TCP_SKB_CB(skb)->seq = tp->write_seq;
TCP_SKB_CB(skb)->end_seq = TCP_SKB_CB(skb)->seq +
copy;

/* This advances tp->write_seq for us. */
tcp_send_skb(sk, skb, queue_it);
^^^^^^^^^^^^

}
}
sk->err = 0;
...
}


Now what we can find at tcp_send_skb? :)


void tcp_send_skb(struct sock *sk, struct sk_buff *skb, int force_queue,
unsigned cur_mss) {

...

if (!force_queue && tp->send_head == NULL && tcp_snd_test(tp, skb,
cur_mss, 1)) {
/* Send it out now. */
TCP_SKB_CB(skb)->when = tcp_time_stamp;
if (tcp_transmit_skb(sk, skb_clone(skb, GFP_KERNEL)) == 0) {
^^^^^^^^^^^^
tp->snd_nxt = TCP_SKB_CB(skb)->end_seq;

...





2000-10-29 01:03:38

by Andi Kleen

[permalink] [raw]
Subject: Re: tcp_do_sendmsg() allocation still broken ?
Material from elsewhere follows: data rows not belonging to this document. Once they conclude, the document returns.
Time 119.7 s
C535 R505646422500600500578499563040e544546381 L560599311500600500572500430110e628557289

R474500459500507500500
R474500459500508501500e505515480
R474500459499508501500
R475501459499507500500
On Sat, Oct 28, 2000 at 07:12:44PM -0200, Marcelo Tosatti wrote:
>
> David,
>
> tcp_do_sendmsg() still allocates using GFP_KERNEL when it can't, it seems:

tcp_do_sendmsg() should only be called from process context, because it can
sleep for other reasons anyways.

If someone calls it from interrupt context it needs to be fixed.


-Andi

2000-10-29 01:12:20

by Marcelo Tosatti

[permalink] [raw]
Subject: Re: tcp_do_sendmsg() allocation still broken ?
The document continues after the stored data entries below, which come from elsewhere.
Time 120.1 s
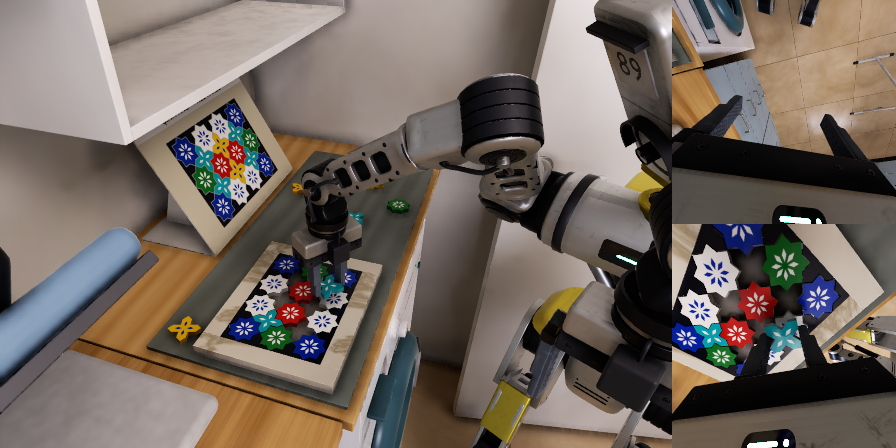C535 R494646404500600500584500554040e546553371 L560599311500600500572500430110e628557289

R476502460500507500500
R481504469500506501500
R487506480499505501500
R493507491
On Sun, 29 Oct 2000, Andi Kleen wrote:

> On Sat, Oct 28, 2000 at 07:12:44PM -0200, Marcelo Tosatti wrote:
> >
> > David,
> >
> > tcp_do_sendmsg() still allocates using GFP_KERNEL when it can't, it seems:
>
> tcp_do_sendmsg() should only be called from process context, because it can
> sleep for other reasons anyways.
>
> If someone calls it from interrupt context it needs to be fixed.

Andi,

Think about nbd.

It allocates memory inside its request function, and since we do write
throttling in try_to_free_pages() we can end up with this deadlock in low
memory conditions:

nbd_do_request -> nbd_send_req -> nbd_xmit -> sock_sendmsg -> ... ->
tcp_do_sendmsg -> tcp_send_skb -> skb_copy -> alloc_skb ->
kmalloc(GFP_KERNEL) -> kmem_cache_grow -> get_free_pages ->
try_to_free_pages -> shrink_mmap -> try_to_free_buffers ->
sync_page_buffers -> ll_rw_block -> make_request -> add_request ->
nbd_do_request -> nbd_send_req -> ...

until there are no more free requests on the request queue and writer
processes stuck on __get_request_wait.



2000-10-29 01:17:02

by Andi Kleen

[permalink] [raw]
Subject: Re: tcp_do_sendmsg() allocation still broken ?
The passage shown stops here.